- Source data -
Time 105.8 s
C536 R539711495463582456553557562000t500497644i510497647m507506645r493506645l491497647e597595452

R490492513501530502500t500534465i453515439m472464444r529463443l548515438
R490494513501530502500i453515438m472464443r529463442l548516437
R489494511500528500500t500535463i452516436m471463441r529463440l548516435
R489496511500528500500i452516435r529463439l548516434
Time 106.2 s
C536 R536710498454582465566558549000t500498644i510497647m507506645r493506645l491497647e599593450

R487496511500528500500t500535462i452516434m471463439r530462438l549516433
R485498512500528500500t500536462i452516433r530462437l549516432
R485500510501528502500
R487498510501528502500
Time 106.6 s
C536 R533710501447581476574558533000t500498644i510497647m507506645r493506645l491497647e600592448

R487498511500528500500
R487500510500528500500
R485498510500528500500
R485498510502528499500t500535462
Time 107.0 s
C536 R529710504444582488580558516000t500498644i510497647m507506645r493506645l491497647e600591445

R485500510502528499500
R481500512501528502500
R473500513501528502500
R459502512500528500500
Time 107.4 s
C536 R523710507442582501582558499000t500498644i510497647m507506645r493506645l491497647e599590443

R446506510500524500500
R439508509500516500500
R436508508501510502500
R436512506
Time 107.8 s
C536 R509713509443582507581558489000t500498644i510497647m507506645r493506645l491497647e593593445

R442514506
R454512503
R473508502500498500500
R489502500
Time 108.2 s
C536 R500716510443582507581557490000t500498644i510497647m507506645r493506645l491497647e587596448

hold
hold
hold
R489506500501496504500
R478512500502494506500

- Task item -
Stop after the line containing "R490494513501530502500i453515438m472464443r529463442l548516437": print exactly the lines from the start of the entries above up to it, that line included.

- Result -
Time 105.8 s
C536 R539711495463582456553557562000t500497644i510497647m507506645r493506645l491497647e597595452

R490492513501530502500t500534465i453515439m472464444r529463443l548515438
R490494513501530502500i453515438m472464443r529463442l548516437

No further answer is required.